Dados obtidos com exclusividade pelo Jornal de Jundiaí, via Lei de Acesso à Informação, mostram que jundiaienses sofreram 389 golpes entre janeiro e março deste ano, o que representa mais de quatro por dia somente no primeiro trimestre deste ano. Os dados são da Secretaria de Segurança Pública do Estado de São Paulo (SSP-SP). Na teoria, o crime registrado é de estelionato (art. 171), caracterizado pela enganação de uma pessoa ou grupo, por meio de fraude, artifício ou ardil, com o objetivo de obter vantagem ilícita.
O número de registros deste tipo de crime não é novidade. Ainda de acordo com os dados obtidos pelo JJ, em todo o ano de 2025, foram registrados 1.525 boletins de ocorrência do crime de estelionato em Jundiaí, o que representa também cerca de quatro casos por dia ao longo do ano. Em 2024, o número foi um pouco menor, o ano terminou com 1.353 registros. Durante a pandemia, quando os casos de golpes, sobretudo os virtuais, dispararam, foram registrados 1.942 casos em Jundiaí em 2020, entre janeiro e agosto daquele ano, média de quase oito por dia. Em comparação, em 2019, foram 1.201 no mesmo período, de janeiro a agosto.
Ainda que os números de boletins de ocorrência sejam altos, o crime de estelionato tem considerável subnotificação. Muitas pessoas não registram denúncia formal por vergonha de terem sido vítimas, por medo de exposição, por sofrerem golpes pequenos e resolverem “deixar para lá” ou até mesmo por acreditarem que não há como fazer o boletim de ocorrência por não ter qualquer informação sobre o(a) estelionatário(a).

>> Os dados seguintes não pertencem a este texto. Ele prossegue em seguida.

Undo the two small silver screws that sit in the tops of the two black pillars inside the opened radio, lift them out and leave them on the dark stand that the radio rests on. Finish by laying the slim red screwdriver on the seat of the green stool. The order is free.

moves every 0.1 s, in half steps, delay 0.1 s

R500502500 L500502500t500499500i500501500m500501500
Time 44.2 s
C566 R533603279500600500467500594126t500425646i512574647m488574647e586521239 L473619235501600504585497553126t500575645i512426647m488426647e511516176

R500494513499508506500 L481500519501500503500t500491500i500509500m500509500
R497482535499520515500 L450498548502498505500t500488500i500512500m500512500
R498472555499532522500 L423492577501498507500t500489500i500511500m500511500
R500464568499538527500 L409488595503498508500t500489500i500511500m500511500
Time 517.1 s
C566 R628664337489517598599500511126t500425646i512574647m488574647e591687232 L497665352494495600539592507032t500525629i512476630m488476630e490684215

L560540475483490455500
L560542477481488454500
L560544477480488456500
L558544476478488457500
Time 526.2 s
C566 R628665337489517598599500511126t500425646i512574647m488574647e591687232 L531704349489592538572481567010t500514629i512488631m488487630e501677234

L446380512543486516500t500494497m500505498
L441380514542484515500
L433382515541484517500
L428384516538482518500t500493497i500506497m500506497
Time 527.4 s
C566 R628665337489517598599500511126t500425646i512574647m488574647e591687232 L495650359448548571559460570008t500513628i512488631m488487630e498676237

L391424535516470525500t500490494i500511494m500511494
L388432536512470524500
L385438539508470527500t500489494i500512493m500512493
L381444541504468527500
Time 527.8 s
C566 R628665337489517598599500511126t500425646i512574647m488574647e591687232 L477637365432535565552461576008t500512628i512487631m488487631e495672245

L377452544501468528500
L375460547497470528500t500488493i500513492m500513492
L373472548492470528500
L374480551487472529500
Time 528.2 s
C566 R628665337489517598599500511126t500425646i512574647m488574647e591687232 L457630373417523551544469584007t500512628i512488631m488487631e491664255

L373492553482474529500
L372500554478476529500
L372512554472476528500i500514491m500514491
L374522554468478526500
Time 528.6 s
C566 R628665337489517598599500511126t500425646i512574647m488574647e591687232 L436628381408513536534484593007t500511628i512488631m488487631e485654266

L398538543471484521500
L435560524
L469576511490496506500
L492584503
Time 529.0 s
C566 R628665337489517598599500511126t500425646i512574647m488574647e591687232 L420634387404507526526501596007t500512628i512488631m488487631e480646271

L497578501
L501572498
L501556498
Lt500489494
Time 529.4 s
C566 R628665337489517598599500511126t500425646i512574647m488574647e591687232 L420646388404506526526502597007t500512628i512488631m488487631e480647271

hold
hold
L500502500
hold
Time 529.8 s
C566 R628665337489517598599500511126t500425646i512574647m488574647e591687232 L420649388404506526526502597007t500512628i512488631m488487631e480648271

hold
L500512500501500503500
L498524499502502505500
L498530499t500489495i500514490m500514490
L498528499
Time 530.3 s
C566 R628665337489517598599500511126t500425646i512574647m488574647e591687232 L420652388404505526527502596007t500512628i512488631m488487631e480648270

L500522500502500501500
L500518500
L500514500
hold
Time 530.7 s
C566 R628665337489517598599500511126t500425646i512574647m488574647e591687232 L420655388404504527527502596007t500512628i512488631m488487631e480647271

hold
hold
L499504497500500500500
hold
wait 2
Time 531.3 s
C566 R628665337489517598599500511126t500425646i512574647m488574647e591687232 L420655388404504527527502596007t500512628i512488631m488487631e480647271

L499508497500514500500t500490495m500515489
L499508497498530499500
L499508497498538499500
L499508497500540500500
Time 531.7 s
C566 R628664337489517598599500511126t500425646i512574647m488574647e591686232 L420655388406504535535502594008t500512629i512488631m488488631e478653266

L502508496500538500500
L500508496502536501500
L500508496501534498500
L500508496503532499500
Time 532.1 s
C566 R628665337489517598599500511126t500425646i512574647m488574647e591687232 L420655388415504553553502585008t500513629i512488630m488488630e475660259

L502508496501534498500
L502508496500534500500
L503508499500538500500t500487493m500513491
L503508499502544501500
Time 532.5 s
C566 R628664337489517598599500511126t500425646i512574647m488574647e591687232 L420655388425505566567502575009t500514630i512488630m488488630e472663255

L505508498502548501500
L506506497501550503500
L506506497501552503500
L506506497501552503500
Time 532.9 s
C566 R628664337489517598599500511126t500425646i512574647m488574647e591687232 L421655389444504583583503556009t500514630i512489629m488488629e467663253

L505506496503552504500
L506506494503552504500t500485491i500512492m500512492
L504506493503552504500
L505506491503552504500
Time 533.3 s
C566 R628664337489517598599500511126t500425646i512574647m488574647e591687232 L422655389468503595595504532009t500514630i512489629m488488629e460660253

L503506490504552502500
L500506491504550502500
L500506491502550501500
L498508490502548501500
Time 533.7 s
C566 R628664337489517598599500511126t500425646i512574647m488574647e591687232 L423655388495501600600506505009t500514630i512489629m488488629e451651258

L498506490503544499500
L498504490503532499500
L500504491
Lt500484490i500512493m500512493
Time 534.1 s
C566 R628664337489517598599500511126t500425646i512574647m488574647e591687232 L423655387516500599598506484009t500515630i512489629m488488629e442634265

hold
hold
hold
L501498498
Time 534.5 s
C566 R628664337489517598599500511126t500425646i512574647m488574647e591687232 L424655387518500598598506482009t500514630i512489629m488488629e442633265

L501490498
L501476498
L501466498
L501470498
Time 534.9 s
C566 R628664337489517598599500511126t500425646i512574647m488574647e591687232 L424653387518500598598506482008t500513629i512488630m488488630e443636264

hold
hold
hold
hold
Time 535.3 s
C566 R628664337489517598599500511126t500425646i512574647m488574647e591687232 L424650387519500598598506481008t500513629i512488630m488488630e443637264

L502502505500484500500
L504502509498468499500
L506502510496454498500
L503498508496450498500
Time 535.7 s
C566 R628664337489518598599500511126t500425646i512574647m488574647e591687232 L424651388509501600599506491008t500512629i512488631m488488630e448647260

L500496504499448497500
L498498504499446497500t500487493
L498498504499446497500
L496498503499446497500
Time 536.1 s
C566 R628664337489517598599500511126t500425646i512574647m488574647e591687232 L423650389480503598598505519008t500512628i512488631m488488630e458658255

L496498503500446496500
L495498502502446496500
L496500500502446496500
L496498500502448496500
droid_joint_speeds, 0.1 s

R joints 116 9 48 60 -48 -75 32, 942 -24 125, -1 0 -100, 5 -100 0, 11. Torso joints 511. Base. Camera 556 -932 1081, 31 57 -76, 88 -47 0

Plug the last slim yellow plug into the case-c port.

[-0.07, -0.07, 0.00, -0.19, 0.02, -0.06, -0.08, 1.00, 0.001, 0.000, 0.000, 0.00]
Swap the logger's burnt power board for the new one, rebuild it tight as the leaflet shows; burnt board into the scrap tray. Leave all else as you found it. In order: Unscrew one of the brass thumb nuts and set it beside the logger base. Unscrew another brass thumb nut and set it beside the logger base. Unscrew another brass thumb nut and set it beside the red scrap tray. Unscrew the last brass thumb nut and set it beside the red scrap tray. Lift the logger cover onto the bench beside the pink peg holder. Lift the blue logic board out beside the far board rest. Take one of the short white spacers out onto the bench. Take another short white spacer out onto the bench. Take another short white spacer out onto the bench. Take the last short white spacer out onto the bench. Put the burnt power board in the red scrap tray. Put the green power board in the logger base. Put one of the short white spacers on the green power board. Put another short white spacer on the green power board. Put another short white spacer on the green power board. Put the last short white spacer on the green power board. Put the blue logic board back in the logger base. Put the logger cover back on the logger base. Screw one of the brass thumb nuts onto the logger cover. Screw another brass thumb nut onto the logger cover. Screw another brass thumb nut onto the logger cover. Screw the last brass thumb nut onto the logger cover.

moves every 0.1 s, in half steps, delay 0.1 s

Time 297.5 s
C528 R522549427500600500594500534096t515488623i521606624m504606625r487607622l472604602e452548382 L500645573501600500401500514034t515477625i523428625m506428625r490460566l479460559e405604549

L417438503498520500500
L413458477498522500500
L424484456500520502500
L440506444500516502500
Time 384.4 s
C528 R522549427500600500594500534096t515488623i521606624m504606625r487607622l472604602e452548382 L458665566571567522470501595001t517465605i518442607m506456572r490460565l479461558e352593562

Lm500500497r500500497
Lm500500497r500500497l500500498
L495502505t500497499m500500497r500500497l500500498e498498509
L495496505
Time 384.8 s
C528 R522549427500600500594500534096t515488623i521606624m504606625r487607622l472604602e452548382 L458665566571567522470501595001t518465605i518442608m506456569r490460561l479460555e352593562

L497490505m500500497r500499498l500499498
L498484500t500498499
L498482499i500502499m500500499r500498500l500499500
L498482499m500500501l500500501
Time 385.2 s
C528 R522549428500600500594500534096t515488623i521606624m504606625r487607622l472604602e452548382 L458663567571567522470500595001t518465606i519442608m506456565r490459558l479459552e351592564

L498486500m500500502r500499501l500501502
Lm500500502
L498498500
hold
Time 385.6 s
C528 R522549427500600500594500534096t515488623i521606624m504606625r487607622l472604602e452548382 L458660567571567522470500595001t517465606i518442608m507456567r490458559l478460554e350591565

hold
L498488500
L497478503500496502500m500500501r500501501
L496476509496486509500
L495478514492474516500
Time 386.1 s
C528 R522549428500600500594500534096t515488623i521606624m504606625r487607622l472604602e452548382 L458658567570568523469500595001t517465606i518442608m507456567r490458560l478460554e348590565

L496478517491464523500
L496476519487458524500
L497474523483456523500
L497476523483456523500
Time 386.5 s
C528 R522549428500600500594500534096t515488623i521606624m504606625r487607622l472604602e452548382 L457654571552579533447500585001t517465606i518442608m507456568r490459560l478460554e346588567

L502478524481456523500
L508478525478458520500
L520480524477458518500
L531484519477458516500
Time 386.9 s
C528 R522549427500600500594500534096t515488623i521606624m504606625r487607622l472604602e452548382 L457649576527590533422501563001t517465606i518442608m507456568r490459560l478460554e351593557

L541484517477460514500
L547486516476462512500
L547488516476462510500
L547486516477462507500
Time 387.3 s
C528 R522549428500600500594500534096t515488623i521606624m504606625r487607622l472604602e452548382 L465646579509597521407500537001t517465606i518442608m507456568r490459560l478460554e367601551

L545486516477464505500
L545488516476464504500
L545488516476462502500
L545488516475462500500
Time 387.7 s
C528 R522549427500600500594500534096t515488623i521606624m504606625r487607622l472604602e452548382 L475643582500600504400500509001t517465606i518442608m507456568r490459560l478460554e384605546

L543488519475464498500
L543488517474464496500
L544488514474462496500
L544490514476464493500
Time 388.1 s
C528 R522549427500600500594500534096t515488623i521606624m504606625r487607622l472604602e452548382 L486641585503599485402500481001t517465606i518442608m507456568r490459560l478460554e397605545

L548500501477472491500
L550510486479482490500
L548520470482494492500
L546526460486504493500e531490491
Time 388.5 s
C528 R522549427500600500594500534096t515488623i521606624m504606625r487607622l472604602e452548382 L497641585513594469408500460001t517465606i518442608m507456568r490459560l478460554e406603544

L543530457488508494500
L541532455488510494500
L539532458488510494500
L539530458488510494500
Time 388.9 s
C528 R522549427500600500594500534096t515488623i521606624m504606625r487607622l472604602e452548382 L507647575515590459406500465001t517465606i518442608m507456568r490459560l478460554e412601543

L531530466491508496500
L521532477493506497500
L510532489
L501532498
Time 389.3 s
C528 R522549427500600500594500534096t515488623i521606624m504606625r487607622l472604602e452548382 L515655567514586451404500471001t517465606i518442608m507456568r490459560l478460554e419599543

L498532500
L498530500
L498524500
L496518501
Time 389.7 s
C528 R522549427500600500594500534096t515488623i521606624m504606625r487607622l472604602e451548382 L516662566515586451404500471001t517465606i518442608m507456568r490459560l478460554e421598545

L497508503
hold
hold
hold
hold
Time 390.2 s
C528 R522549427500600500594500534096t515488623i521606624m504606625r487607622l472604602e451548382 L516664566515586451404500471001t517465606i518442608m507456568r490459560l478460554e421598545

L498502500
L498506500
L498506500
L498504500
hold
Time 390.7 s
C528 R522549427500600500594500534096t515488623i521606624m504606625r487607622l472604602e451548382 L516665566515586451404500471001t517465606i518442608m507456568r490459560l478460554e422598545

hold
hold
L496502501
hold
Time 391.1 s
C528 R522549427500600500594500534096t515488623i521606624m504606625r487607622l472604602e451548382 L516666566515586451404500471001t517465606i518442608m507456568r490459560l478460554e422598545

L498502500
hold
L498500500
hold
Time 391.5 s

De todo tipo e em todo lugar
Tanto no mundo físico quanto no virtual, as pessoas precisaram aprender a conviver o tempo todo com ameaças de golpes. E em um momento em que crimes como assassinato, latrocínio e roubo têm baixa recorde, uma pesquisa do Fórum Brasileiro de Segurança Pública mostra que a situação mais temida hoje por brasileiros é ser vítima de um golpe e perder dinheiro pela internet ou celular. Em segundo lugar vem o temor de roubo a mão armada.
Uma outra pesquisa, conduzida pela Fundação Sistema Estadual de Análise de Dados (Seade), aponta a prevalência de golpes na prática. 88% dos paulistas já foram alvo de tentativas de golpes digitais. Em relação aos golpes consumados, o levantamento revela que 40% da população no Estado de São Paulo afirmou já ter feito compras em lojas virtuais que simplesmente não existiam, um dos golpes mais comuns da atualidade. Além disso, 24% disse ter sido vítima de fraude ou clonagem de cartão bancário no último ano.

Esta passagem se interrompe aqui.